I'm co-investigator on a clinical trial where the we are studying the effect of an intervention. The study is powered to detect a clinically meaningful change for some primary endpoint. My questions are around the planned secondary endpoints.
There are two secondary endpoints: 1) whether or not individuals randomized in the trial were prescribed medications (in this case statins) and 2) among those who were prescribed medications, whether or not individuals adhered to those medications. The first secondary endpoint is the main one and we have decided to use a regression model to estimate the intervention effect. The latter secondary endpoint hinges on the results of the first one. The PI wants to look at whether the intervention had an effect on statin adherence among those who were prescribed. Specifically, he wants to use a regression model to do this.

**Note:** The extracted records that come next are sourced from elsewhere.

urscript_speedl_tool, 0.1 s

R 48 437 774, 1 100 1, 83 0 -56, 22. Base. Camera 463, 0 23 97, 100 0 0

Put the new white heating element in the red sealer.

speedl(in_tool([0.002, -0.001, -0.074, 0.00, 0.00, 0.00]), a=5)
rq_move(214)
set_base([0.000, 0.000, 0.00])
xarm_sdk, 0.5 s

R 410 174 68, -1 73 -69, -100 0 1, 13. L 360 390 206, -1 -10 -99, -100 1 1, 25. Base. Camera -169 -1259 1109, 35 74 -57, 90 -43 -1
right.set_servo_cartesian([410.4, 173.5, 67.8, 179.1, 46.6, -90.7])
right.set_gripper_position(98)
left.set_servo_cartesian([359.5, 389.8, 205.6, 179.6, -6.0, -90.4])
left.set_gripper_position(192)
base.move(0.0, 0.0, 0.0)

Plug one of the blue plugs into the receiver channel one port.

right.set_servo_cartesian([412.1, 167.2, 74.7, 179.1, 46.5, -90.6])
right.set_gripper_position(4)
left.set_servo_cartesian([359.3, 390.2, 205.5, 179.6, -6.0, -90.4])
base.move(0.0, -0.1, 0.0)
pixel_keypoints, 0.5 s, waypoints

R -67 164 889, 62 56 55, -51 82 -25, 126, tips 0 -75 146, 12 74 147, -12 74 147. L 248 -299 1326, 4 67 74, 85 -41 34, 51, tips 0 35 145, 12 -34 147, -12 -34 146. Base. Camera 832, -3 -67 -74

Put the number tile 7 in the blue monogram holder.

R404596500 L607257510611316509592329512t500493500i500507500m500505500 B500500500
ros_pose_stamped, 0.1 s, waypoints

My concerns are 1) by subsetting to this group, we no longer have the randomization with respect to the intervention, so that the "effect of intervention on adherence" is meaningless, and 2) in line with the first point, the underlying mechanisms may vary between the main secondary outcome and the adherence outcome. In other words, we may have many unmeasured factors. My suggestion was to keep the analysis descriptive: tabulate the binary adherence outcome by the binary intervention, and restricting the analysis to those who were prescribed medications. However, a reviewer (non-statistician) insists that we can still use regression.
Are there things that I can add in order to make a convincing case for keeping it descriptive?